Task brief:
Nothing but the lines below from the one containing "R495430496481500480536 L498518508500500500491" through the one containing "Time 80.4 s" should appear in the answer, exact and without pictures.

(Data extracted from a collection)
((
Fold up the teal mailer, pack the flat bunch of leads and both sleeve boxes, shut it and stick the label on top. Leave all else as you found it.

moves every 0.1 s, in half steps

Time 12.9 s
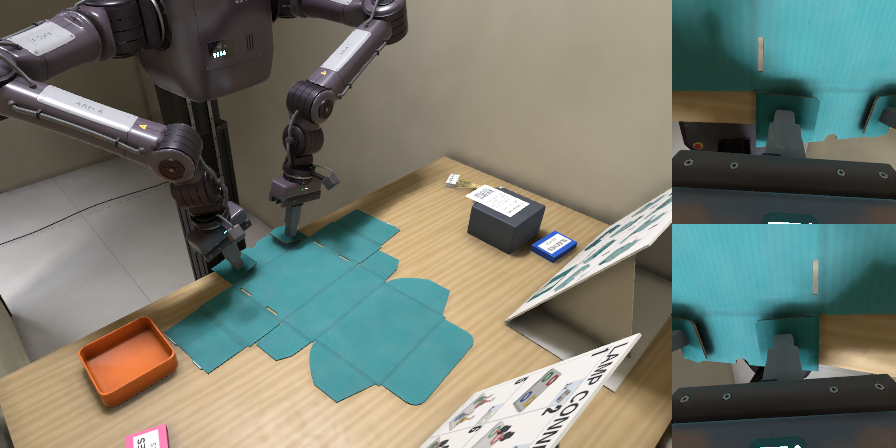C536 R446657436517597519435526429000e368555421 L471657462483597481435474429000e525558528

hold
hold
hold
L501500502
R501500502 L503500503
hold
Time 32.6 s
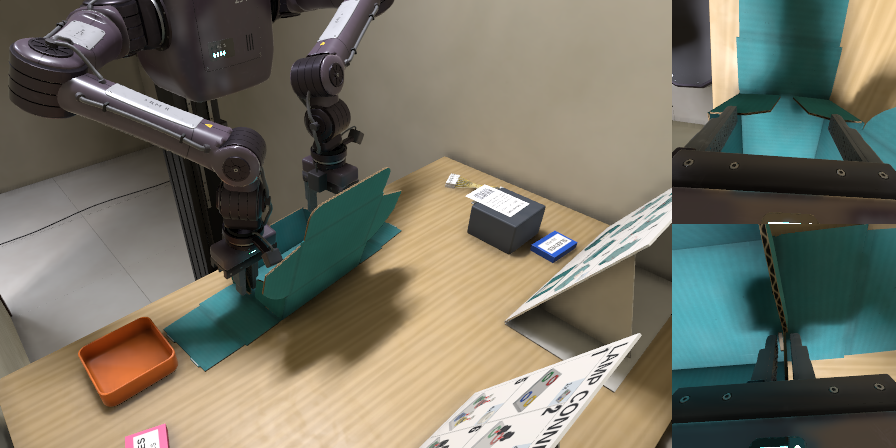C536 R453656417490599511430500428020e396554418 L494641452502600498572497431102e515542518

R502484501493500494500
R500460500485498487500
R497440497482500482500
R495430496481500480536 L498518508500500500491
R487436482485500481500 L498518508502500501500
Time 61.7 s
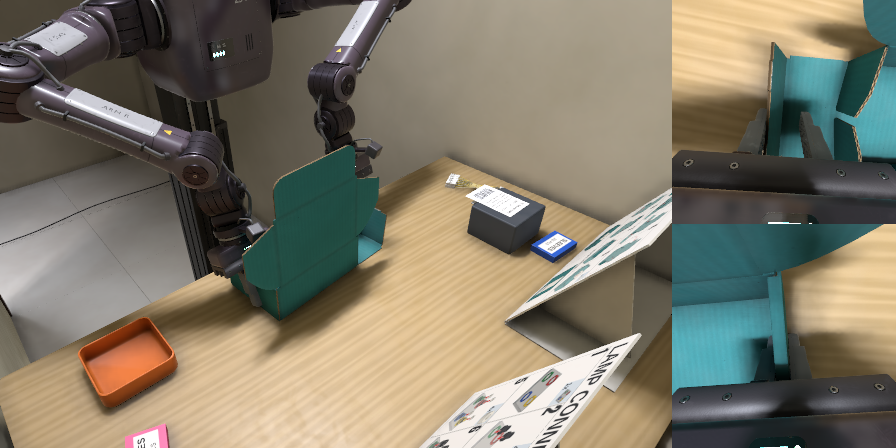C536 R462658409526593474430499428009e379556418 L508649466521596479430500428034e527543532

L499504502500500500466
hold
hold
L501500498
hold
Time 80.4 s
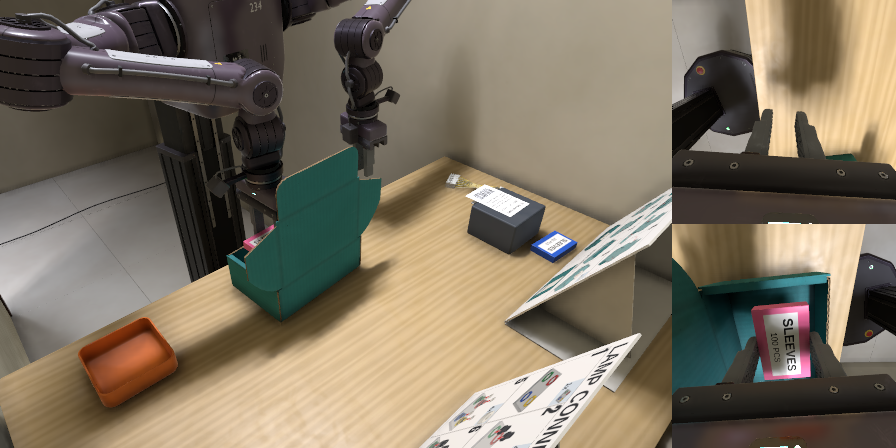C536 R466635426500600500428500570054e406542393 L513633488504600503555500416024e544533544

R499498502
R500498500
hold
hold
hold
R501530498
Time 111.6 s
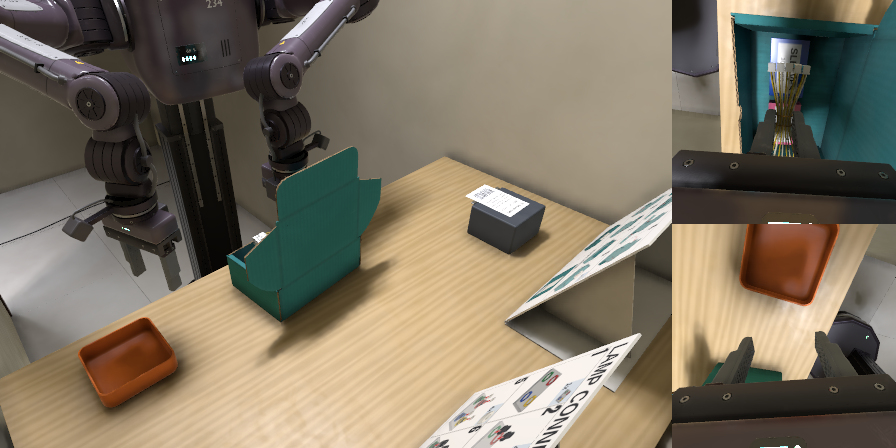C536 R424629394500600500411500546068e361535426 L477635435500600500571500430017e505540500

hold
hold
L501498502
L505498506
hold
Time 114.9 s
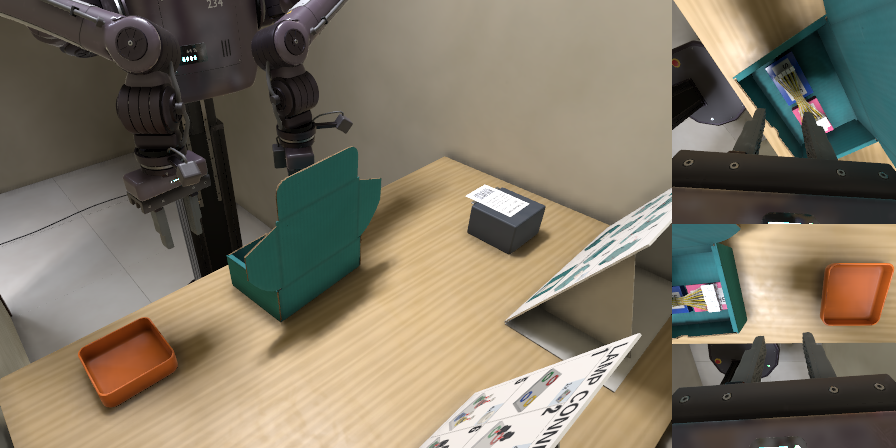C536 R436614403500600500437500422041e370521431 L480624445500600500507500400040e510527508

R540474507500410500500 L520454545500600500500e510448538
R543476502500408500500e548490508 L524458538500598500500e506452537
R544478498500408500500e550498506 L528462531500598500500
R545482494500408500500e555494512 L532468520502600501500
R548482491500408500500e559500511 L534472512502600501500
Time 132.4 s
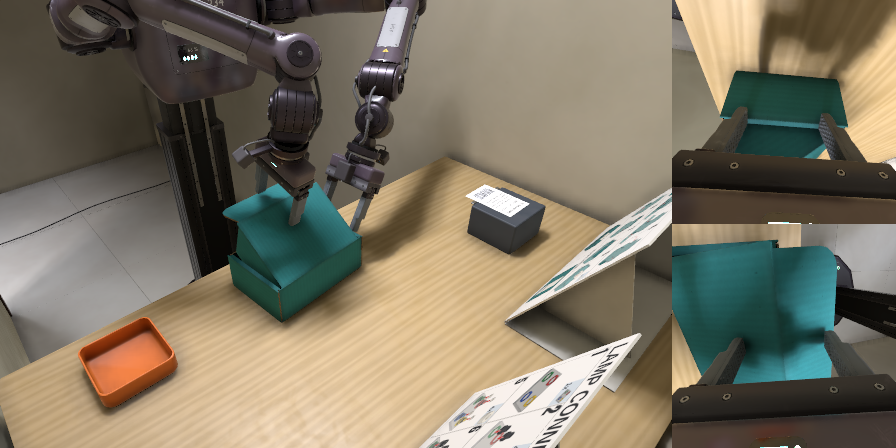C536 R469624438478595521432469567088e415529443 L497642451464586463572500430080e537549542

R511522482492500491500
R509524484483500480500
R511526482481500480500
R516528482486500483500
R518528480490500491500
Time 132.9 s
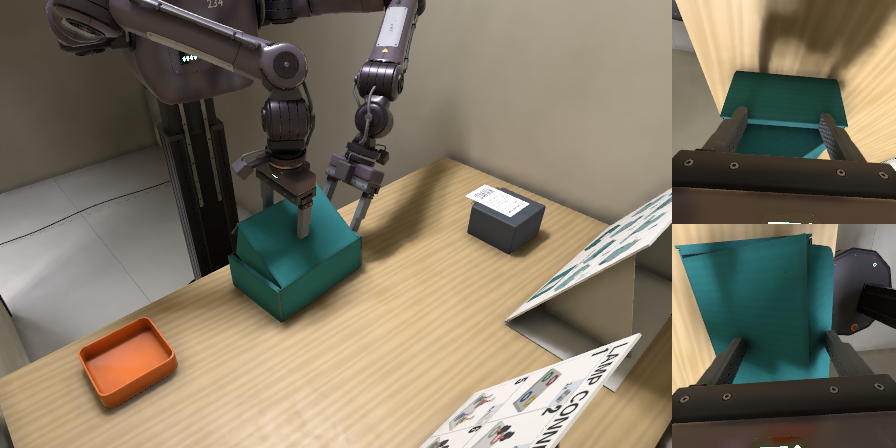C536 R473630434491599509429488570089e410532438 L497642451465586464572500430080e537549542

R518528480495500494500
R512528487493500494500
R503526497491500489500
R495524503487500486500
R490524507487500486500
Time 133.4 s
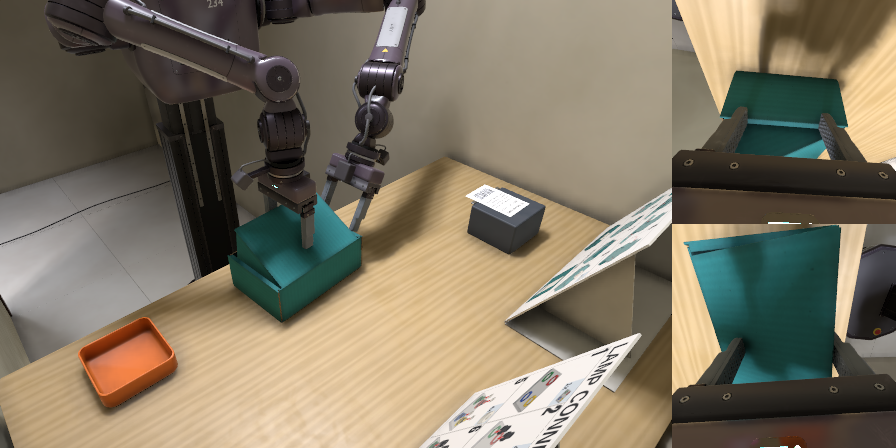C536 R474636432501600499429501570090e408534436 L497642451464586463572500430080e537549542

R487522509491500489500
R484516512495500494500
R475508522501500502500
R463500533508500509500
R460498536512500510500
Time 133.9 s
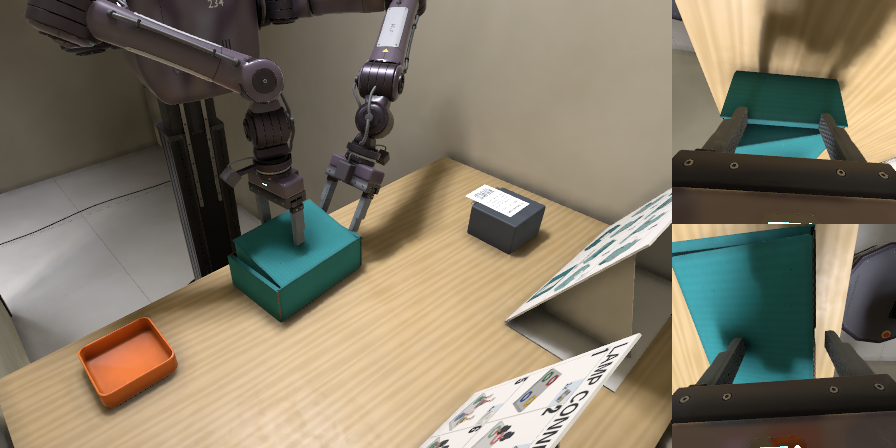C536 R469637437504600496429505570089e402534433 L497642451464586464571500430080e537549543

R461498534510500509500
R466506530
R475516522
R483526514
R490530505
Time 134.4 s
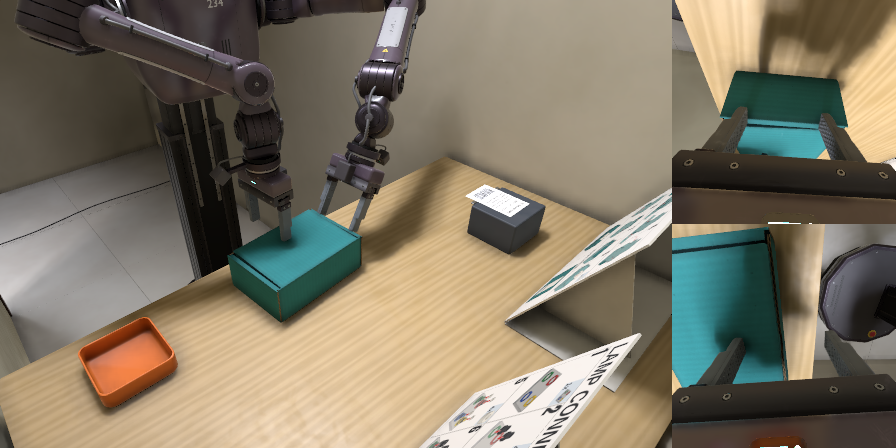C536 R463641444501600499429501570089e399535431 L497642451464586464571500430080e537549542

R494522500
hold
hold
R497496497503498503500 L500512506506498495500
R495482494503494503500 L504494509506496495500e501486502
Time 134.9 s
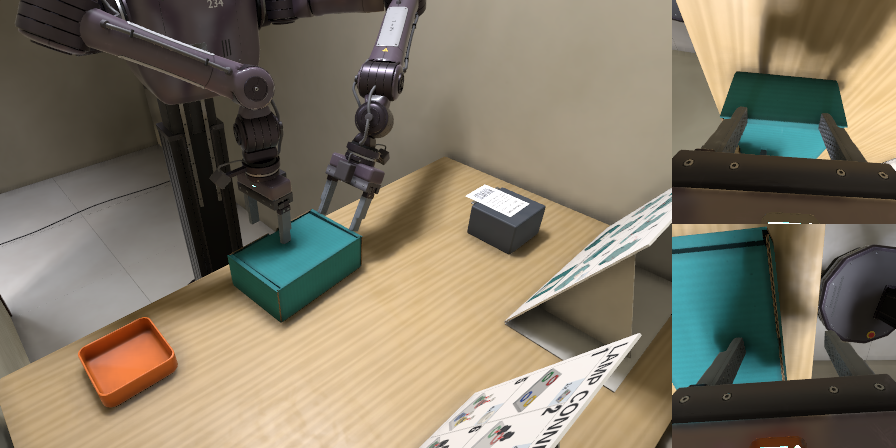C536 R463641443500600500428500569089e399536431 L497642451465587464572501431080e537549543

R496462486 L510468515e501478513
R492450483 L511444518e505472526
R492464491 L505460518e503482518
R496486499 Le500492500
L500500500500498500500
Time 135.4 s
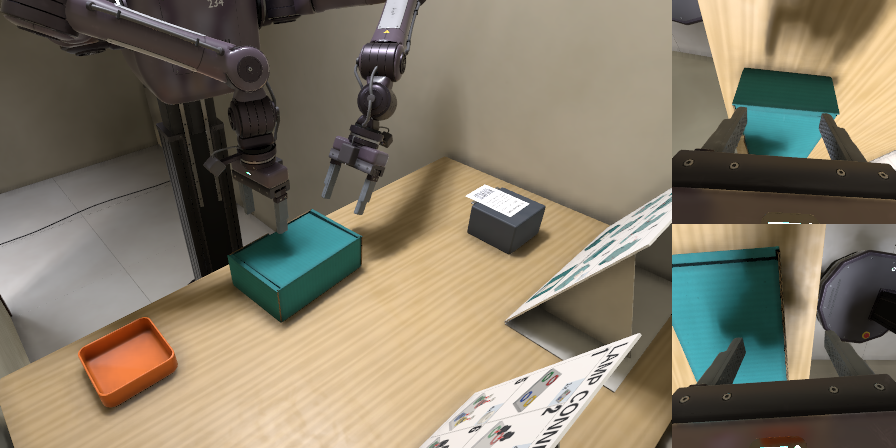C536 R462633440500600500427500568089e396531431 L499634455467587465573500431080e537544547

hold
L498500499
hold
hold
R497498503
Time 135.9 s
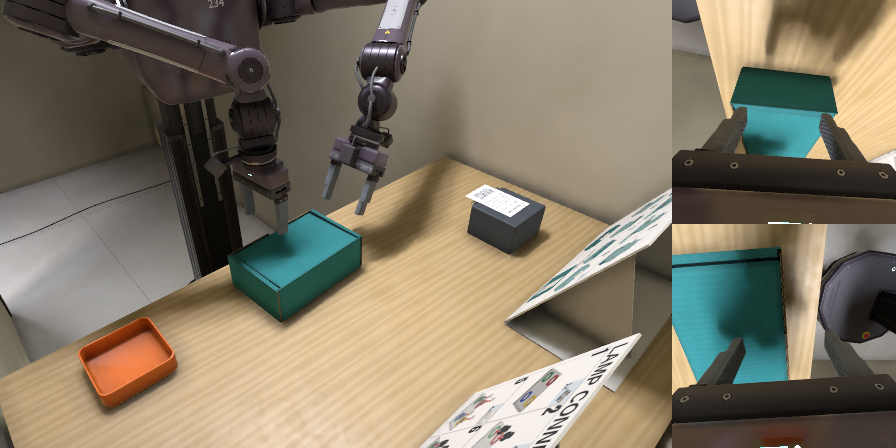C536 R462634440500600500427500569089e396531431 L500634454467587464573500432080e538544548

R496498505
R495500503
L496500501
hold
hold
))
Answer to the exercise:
R495430496481500480536 L498518508500500500491
R487436482485500481500 L498518508502500501500
Time 61.7 s
C536 R462658409526593474430499428009e379556418 L508649466521596479430500428034e527543532

L499504502500500500466
hold
hold
L501500498
hold
Time 80.4 s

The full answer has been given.